Proceeds of crime worth Rs 1,249 crore identified in terror cases: Centre

The Centre on Thursday told the Supreme Court that investigation into 57 cases of terror and naxal financing has resulted in identification of proceeds of crime to the tune of Rs 1,249 crore and attachment of 256 properties worth Rs 982 crore besides filing of 37 prosecution complaints and conviction of two terrorists under the Prevention of Money Laundering Act (PMLA).

“The attached properties include that of Hafiz Mohammad Sayeed (a UN-designated terrorist), Syed Salahuddin (head of Hijbul Mujahideen) and Iqbal Mirchi (an international narcotics smuggler involved in the Mumbai blasts),” Solicitor General Tushar Mehta told the three-judge bench comprising Justices AM Khanwilkar, Dinesh Maheshwari and C T Ravikumar.

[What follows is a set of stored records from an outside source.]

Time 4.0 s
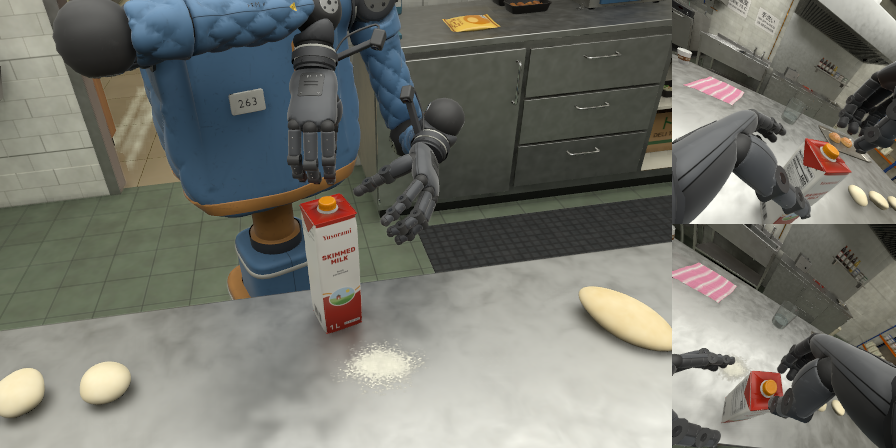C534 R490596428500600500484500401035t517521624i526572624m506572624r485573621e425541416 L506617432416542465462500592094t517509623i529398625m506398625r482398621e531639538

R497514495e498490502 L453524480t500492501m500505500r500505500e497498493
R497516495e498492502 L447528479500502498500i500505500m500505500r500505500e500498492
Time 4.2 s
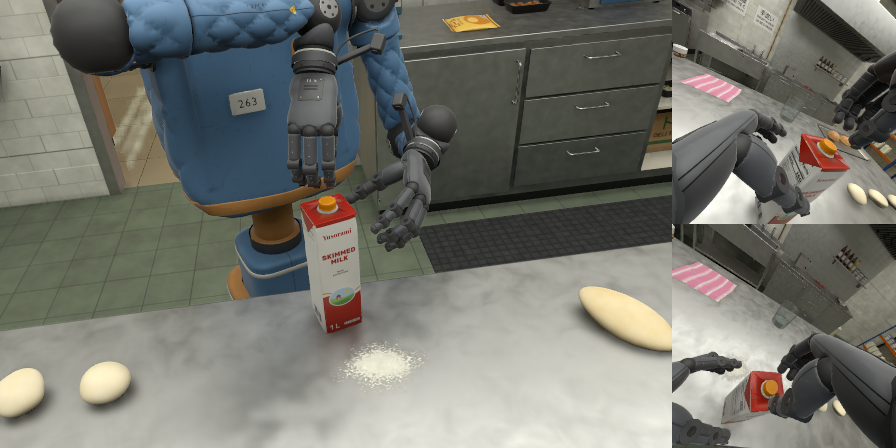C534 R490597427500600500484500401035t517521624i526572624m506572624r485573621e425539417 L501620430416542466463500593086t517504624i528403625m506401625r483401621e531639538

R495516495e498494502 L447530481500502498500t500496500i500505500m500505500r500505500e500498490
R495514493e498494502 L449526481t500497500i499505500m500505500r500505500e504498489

Mehta pointed out that proceeds of crime worth a whopping Rs 98,368 crore were identified and attached provisionally under the Act so far.

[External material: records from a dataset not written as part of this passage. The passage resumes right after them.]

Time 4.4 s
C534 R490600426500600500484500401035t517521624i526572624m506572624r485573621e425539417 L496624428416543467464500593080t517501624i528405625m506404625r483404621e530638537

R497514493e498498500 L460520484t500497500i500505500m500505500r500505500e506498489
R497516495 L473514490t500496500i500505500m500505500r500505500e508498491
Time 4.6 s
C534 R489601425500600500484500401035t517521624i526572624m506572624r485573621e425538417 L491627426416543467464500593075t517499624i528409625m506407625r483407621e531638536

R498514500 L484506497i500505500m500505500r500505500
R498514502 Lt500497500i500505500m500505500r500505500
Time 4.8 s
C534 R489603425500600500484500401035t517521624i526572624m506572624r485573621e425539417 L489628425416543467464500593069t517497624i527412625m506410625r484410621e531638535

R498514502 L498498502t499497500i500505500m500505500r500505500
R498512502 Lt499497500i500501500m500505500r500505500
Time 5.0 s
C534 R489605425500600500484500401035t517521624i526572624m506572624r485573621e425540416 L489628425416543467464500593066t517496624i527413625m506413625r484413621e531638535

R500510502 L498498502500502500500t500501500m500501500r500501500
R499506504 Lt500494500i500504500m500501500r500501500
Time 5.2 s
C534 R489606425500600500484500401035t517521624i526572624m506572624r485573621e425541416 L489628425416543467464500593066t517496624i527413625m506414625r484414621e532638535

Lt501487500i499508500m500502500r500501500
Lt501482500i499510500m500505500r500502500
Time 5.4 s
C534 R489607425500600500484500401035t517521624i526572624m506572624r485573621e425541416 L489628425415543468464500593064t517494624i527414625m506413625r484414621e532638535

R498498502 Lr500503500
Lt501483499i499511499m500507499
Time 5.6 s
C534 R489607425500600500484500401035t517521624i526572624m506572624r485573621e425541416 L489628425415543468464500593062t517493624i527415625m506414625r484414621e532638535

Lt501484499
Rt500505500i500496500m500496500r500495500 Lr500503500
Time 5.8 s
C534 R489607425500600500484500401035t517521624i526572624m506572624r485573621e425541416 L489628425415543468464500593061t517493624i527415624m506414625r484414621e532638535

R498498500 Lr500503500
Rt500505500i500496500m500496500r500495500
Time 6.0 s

Of this, proceeds worth Rs 55,899 crore were confirmed by the Adjudicating Authority and substantial part of attached proceeds were still under adjudication, he said, adding that proceeds worth Rs 853.16 crore have already been confiscated to the Central Government under the orders of the competent court.

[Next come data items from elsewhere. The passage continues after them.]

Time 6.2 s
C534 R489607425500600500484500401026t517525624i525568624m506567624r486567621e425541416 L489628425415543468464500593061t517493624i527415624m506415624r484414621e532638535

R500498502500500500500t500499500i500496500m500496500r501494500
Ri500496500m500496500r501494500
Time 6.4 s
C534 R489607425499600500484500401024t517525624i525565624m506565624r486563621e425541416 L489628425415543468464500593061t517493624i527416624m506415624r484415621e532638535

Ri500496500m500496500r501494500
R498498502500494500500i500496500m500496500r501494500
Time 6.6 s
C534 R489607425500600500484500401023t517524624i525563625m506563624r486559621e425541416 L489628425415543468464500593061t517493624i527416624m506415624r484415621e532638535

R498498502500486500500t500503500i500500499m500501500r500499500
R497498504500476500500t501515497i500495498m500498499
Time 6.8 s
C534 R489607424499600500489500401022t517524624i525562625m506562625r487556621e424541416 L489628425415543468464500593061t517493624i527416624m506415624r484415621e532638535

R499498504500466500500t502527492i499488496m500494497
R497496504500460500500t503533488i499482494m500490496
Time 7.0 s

The bench is hearing a clutch of petitions challenging the constitutional validity of the scope of powers available to the Enforcement Directorate (ED) under the PMLA for search, seizure, investigation, and attachment of proceeds of crime.

Citing statistics, Mehta told the court on Wednesday that only a “very small number of cases are being taken up for investigation” in India as compared to countries like the United Kingdom, the United States, China, Austria, Hong Kong, Belgium and Russia.

On Thursday, he explained that low registration of cases in India “is due to the robust mechanism for risk-based selection of cases for investigation”. Mehta said the Financial Action Task Force (FATF)’s recommendations provide for no threshold for the selection of cases for investigation under the PMLA while the ED is focusing on cases involving high-value proceeds of crime and cases involving serious predicate offences involving terror financing, narcotics, corruption and offences involving national security, etc”.

The Solicitor General said that since the PMLA is a new law which came into force in 2005, the process of filing of prosecution complaints started mainly in 2012.